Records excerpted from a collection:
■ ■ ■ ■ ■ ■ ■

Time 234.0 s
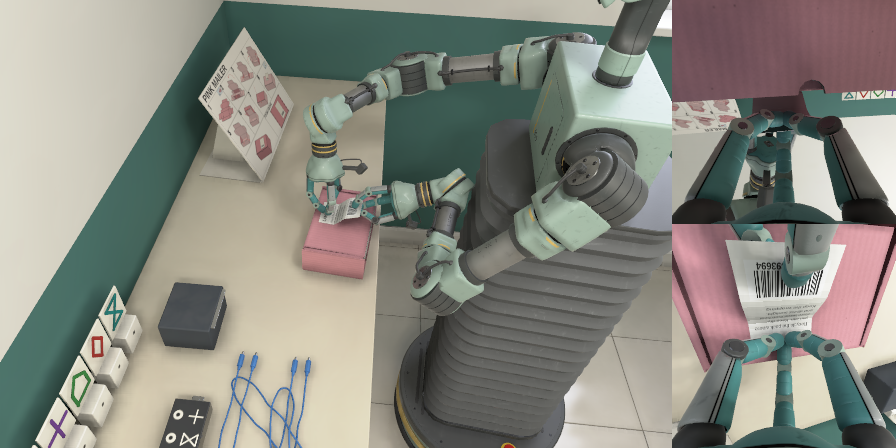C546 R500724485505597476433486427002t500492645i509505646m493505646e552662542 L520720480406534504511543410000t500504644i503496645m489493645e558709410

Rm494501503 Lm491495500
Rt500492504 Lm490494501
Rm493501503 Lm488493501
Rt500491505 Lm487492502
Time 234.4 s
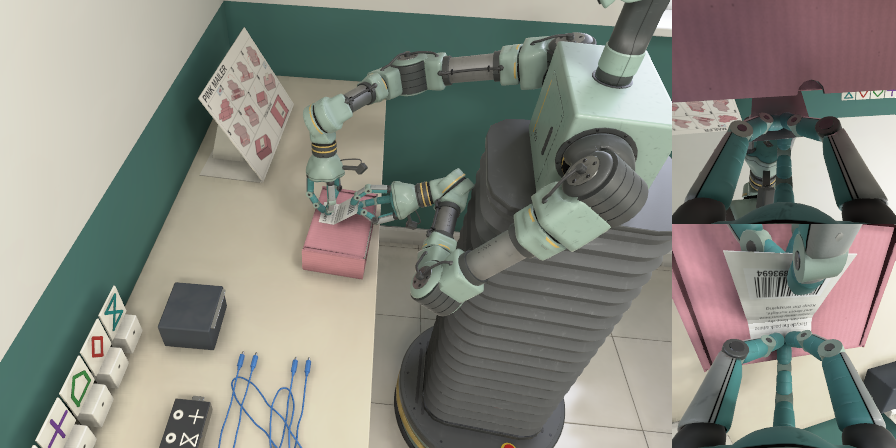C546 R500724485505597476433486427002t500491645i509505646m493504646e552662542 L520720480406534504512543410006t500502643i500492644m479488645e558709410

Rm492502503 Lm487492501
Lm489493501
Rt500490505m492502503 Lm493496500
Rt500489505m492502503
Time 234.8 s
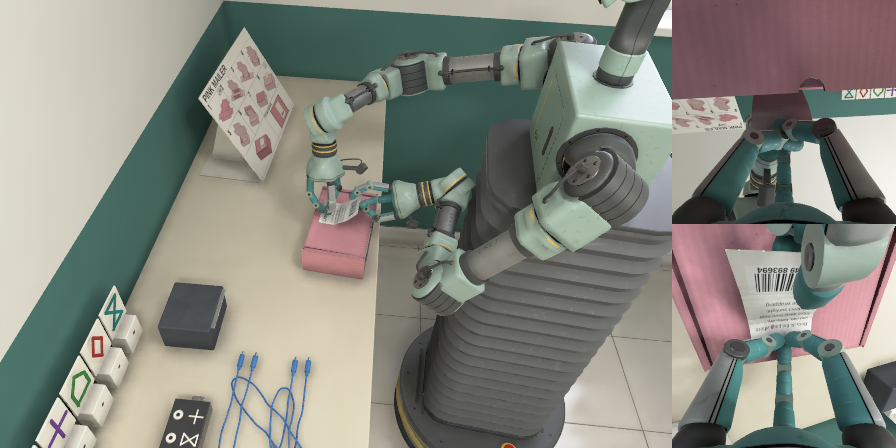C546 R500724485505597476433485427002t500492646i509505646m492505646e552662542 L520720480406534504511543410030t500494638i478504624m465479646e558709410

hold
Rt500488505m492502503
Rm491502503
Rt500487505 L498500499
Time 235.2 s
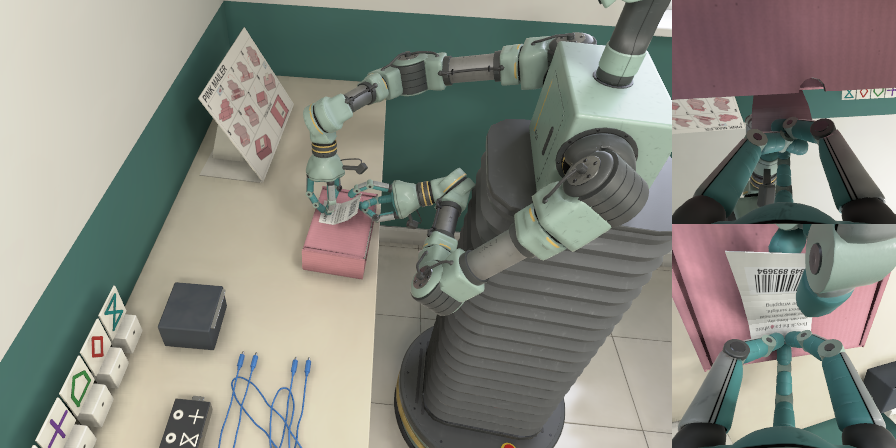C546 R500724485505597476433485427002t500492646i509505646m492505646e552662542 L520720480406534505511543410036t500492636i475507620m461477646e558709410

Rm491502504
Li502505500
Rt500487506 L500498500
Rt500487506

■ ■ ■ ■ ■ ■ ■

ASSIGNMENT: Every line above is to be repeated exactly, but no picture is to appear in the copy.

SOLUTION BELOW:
Time 234.0 s
C546 R500724485505597476433486427002t500492645i509505646m493505646e552662542 L520720480406534504511543410000t500504644i503496645m489493645e558709410

Rm494501503 Lm491495500
Rt500492504 Lm490494501
Rm493501503 Lm488493501
Rt500491505 Lm487492502
Time 234.4 s
C546 R500724485505597476433486427002t500491645i509505646m493504646e552662542 L520720480406534504512543410006t500502643i500492644m479488645e558709410

Rm492502503 Lm487492501
Lm489493501
Rt500490505m492502503 Lm493496500
Rt500489505m492502503
Time 234.8 s
C546 R500724485505597476433485427002t500492646i509505646m492505646e552662542 L520720480406534504511543410030t500494638i478504624m465479646e558709410

hold
Rt500488505m492502503
Rm491502503
Rt500487505 L498500499
Time 235.2 s
C546 R500724485505597476433485427002t500492646i509505646m492505646e552662542 L520720480406534505511543410036t500492636i475507620m461477646e558709410

Rm491502504
Li502505500
Rt500487506 L500498500
Rt500487506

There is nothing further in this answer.